Chcnav Expands Gnss Receiver And Ibase Capabilities

CHC Navigation has rolled out substantial upgrades for its i93, i85, and i76 GNSS receivers, along with the iBase professional base station. The changes focus on:

• Steadier positioning
• Faster field deployment
• Broader working range in difficult surveying conditions

From what I’ve seen in geospatial hardware updates, that mix usually matters more than headline specs alone because productivity in the field depends on stable signal handling, clean data collection, and fewer setup delays.

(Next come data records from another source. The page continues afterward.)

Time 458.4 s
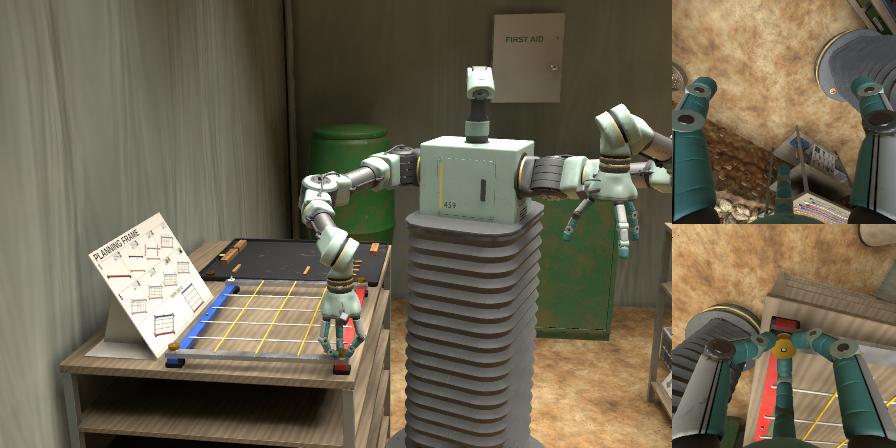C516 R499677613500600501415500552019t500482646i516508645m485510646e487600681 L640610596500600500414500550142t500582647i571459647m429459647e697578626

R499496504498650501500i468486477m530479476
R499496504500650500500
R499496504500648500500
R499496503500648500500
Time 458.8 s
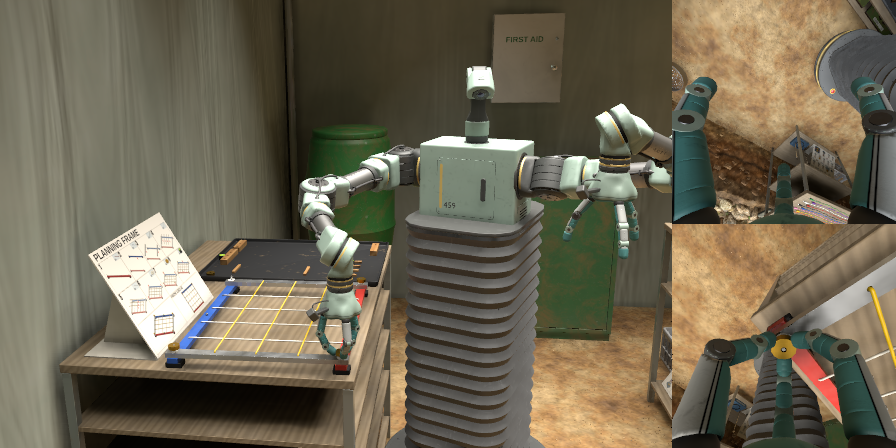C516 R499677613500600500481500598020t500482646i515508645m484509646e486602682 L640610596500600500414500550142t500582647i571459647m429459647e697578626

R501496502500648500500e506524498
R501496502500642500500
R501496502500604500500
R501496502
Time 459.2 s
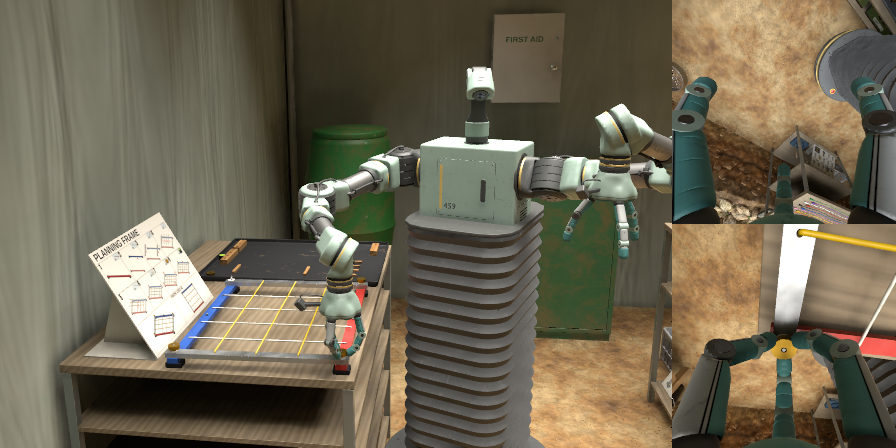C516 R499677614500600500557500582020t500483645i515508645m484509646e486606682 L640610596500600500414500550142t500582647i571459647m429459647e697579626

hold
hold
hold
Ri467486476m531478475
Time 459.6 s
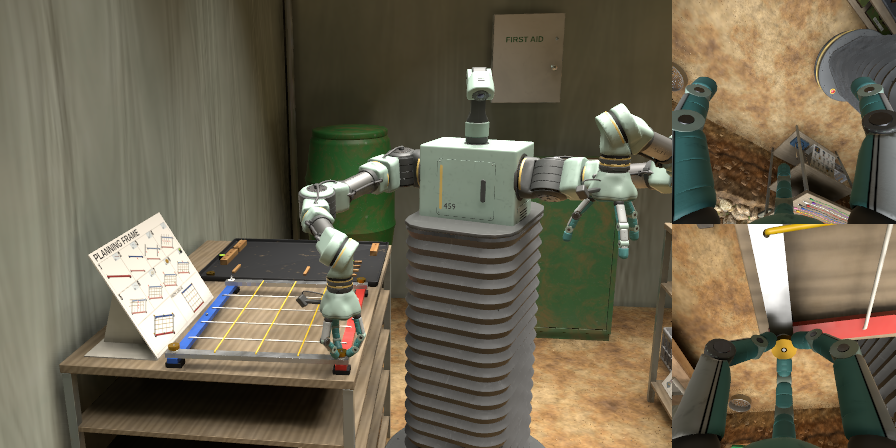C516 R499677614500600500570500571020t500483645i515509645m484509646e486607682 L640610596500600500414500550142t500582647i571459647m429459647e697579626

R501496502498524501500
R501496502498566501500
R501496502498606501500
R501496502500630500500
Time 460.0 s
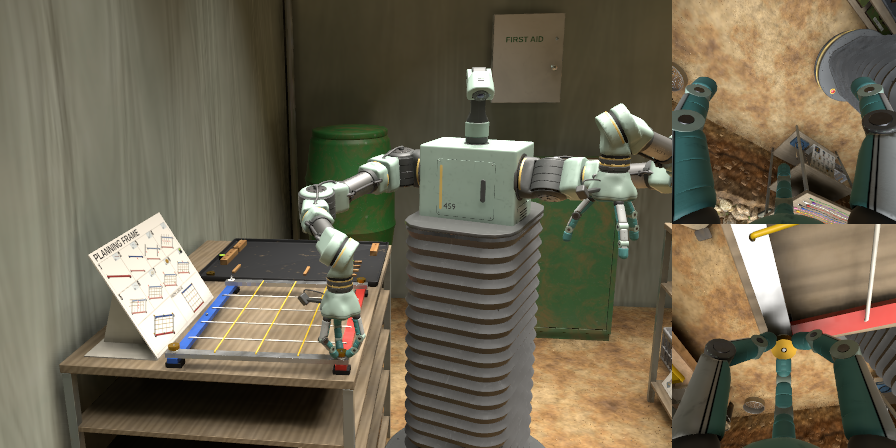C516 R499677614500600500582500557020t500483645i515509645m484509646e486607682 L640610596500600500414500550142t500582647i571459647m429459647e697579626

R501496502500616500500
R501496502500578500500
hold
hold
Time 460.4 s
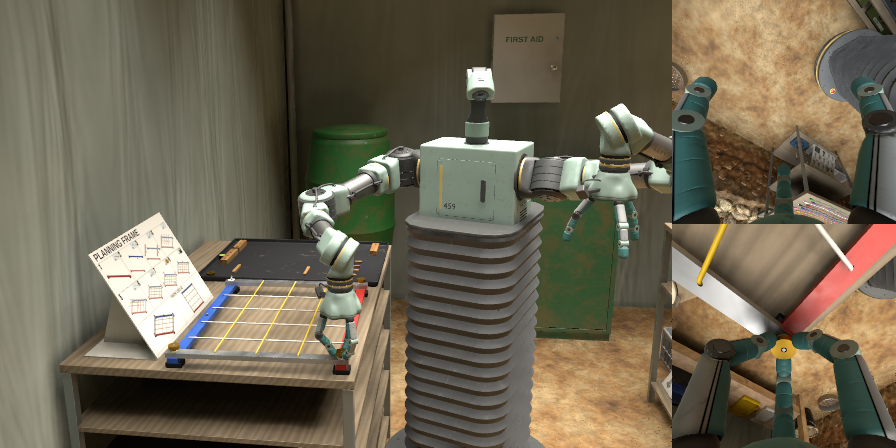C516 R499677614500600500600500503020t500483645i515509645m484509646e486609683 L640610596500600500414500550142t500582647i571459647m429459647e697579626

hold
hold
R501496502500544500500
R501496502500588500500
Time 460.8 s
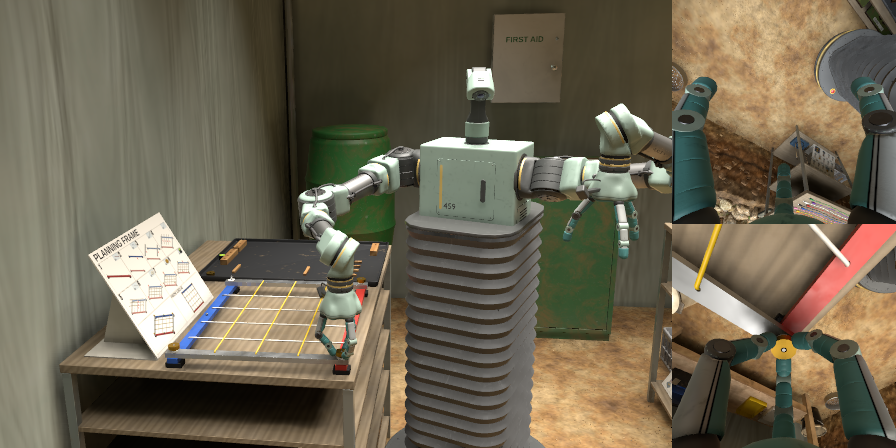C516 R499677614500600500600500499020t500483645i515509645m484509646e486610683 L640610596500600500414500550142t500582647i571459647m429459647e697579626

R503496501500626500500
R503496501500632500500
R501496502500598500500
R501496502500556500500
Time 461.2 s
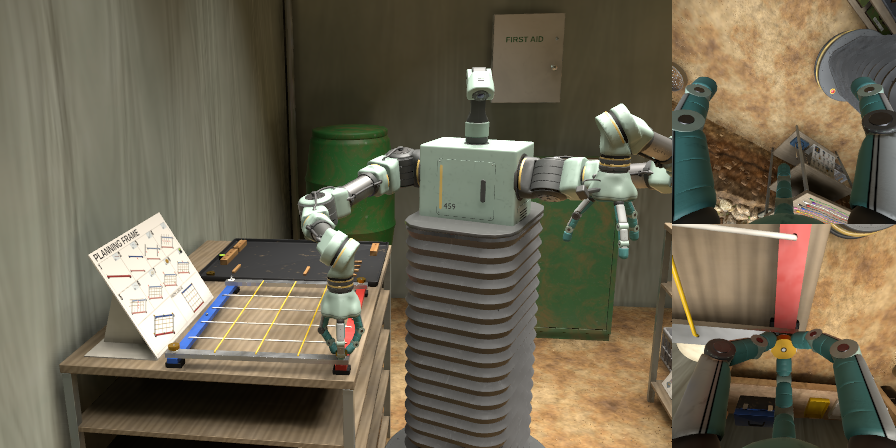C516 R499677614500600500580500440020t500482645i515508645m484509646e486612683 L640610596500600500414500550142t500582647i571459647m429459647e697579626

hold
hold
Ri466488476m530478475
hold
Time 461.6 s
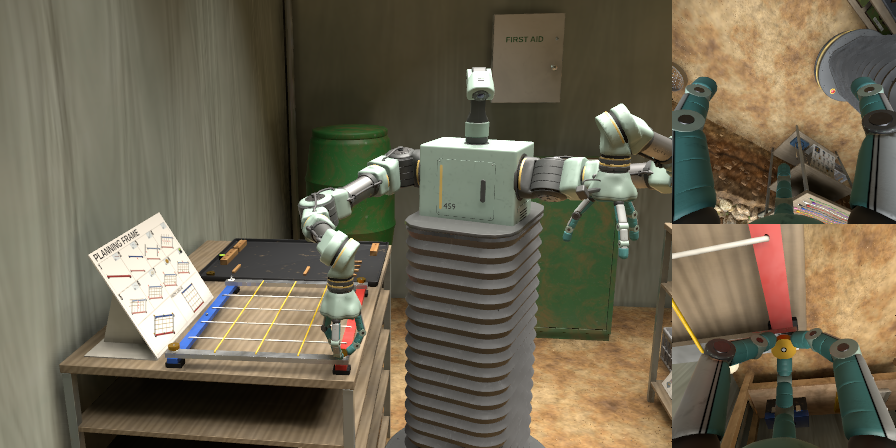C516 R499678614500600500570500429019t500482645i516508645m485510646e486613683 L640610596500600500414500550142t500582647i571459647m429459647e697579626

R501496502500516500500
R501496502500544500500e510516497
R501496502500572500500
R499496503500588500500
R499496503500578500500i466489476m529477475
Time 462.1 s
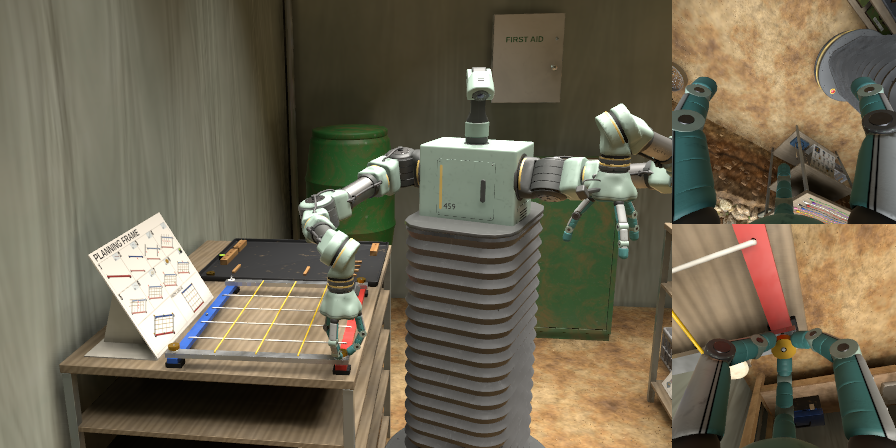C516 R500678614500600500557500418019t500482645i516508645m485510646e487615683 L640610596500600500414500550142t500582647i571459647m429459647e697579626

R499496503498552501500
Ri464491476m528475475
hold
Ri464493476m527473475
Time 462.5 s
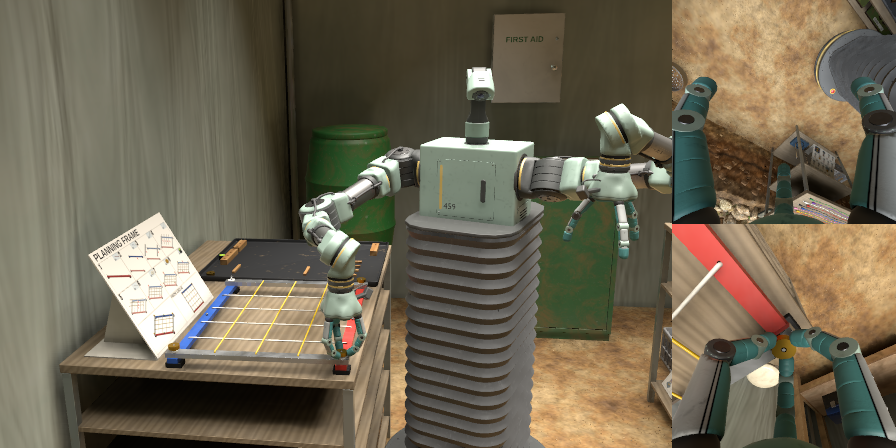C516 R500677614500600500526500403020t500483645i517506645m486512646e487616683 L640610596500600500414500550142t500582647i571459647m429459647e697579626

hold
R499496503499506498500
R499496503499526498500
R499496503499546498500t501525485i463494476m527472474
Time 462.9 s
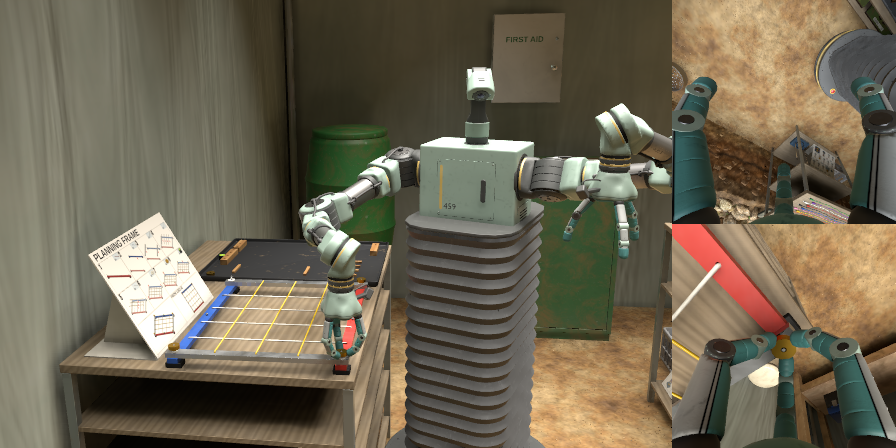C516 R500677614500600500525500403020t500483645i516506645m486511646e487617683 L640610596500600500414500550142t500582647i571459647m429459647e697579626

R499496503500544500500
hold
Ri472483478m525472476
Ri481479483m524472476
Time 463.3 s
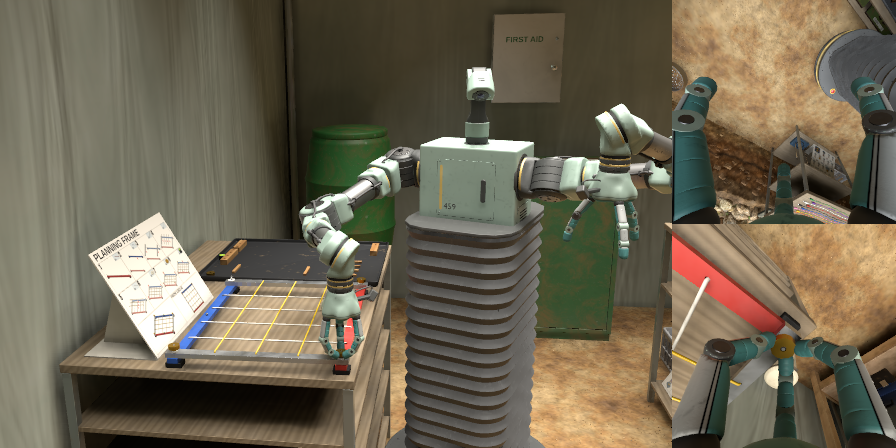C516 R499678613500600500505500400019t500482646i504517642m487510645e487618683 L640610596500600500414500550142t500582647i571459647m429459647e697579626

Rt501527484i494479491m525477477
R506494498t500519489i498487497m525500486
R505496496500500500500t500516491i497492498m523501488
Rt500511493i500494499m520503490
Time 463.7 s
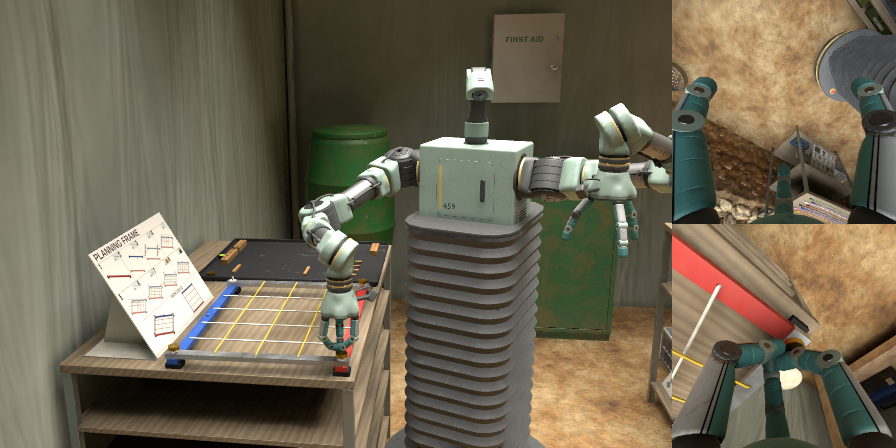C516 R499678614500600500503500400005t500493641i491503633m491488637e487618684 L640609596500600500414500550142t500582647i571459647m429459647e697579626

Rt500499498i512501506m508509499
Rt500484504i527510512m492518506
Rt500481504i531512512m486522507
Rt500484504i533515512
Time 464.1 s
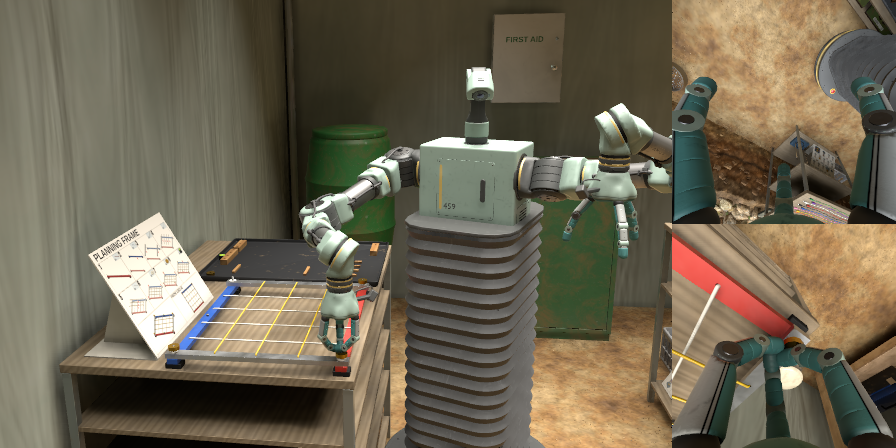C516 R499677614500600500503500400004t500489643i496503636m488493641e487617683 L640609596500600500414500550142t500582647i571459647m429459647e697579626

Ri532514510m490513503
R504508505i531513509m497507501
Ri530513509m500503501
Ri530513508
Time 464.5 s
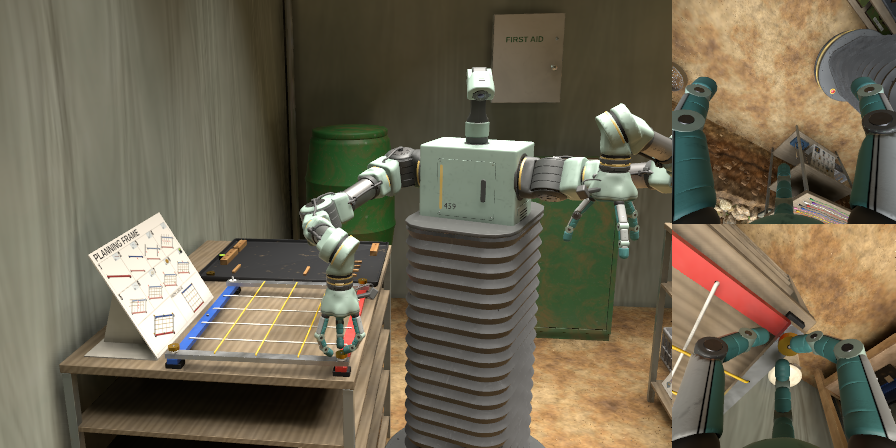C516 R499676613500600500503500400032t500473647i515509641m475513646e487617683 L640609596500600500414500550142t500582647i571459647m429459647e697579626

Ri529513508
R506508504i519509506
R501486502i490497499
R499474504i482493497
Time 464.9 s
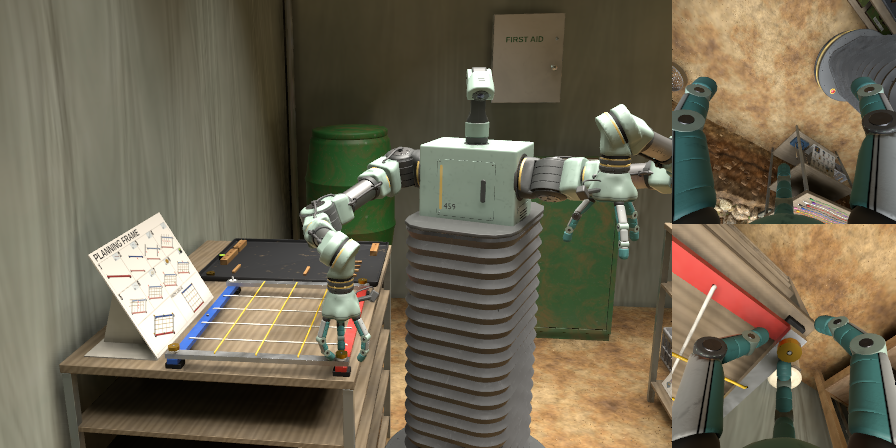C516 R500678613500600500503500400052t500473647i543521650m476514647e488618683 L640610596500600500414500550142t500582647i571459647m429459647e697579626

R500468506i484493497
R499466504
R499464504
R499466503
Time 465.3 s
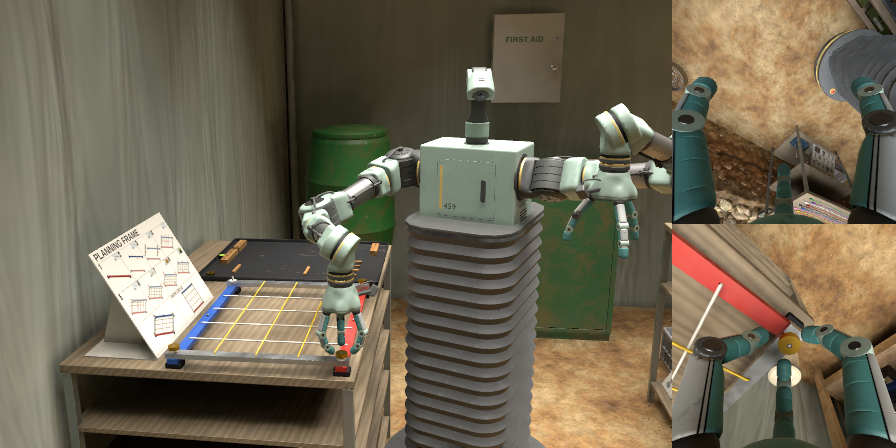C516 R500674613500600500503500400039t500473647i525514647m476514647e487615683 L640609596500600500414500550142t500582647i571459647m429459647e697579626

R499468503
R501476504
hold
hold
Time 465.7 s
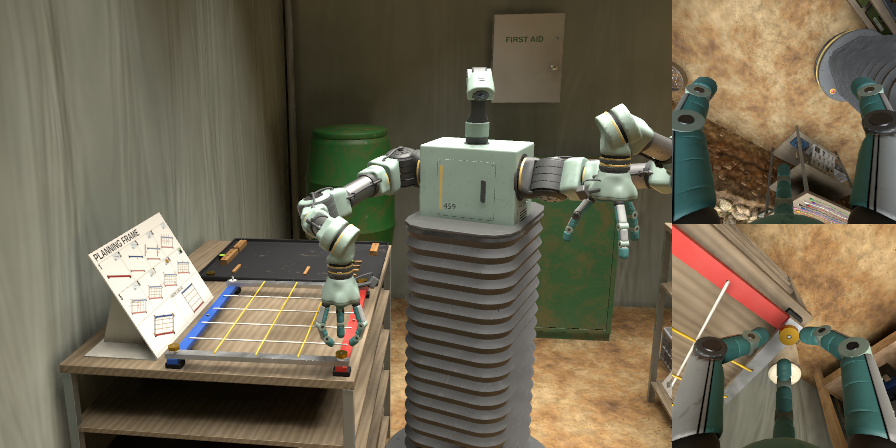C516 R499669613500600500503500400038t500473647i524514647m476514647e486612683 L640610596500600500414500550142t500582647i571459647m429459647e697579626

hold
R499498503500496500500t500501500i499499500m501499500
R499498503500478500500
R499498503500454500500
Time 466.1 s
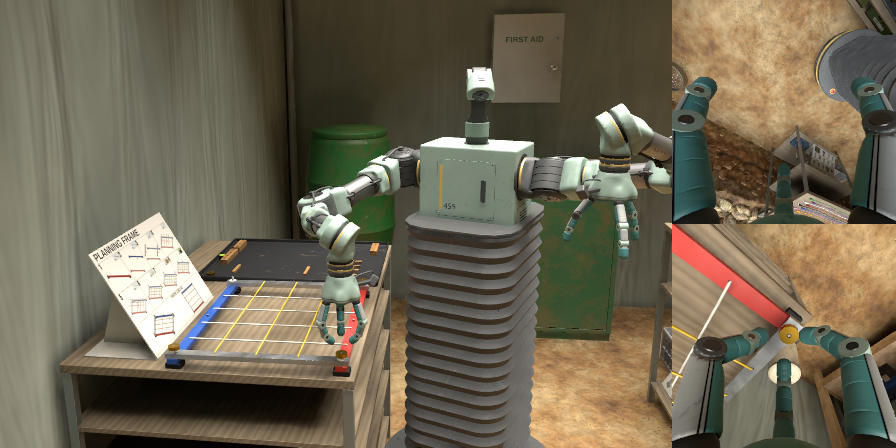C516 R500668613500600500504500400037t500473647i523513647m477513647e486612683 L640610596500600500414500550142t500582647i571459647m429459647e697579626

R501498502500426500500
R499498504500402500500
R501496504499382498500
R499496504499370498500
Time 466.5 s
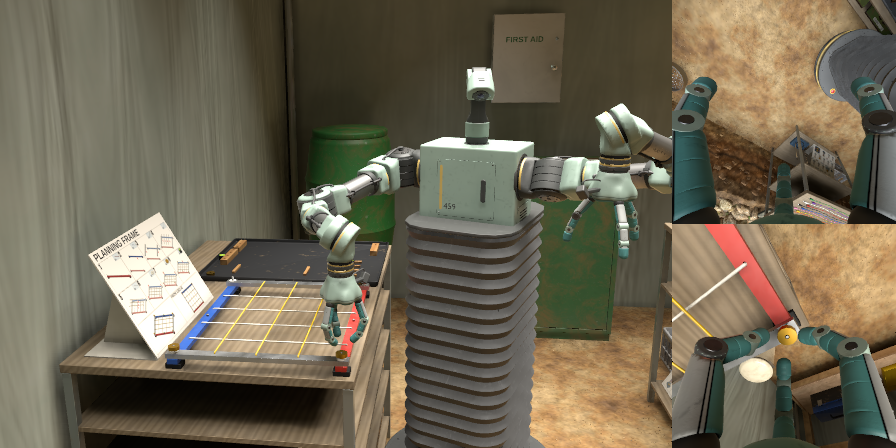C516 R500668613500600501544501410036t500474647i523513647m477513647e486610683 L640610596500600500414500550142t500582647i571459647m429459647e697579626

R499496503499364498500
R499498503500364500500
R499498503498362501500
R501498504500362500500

Improved RTK Stability With the StellaX GNSS Chip

The revised i93, i85, and i76 units now use the CHCNAV StellaX GNSS chip, which supports multi-frequency signal tracking and stronger anti-interference performance. In practical terms, that should help real-time kinematic positioning hold up better when topography is uneven, satellite navigation visibility is partially blocked, or radio noise starts to affect measurement quality. RTK GPS works by combining satellite observations with correction data from a base station or correction service so the rover can resolve position much more precisely than a standalone receiver. In this case, the hardware upgrade matters because better signal tracking, faster ambiguity resolution, and cleaner handling of reflected or disrupted signals all support a more stable fix. I looked at this the same way I would review noisy GPS traces in a GIS workflow: the goal is not just a fix, but a reliable fix that stays usable across the full job. For surveying teams working around construction corridors, vegetation, infrastructure, or mixed terrain, that kind of consistency can improve accuracy and precision while reducing rework.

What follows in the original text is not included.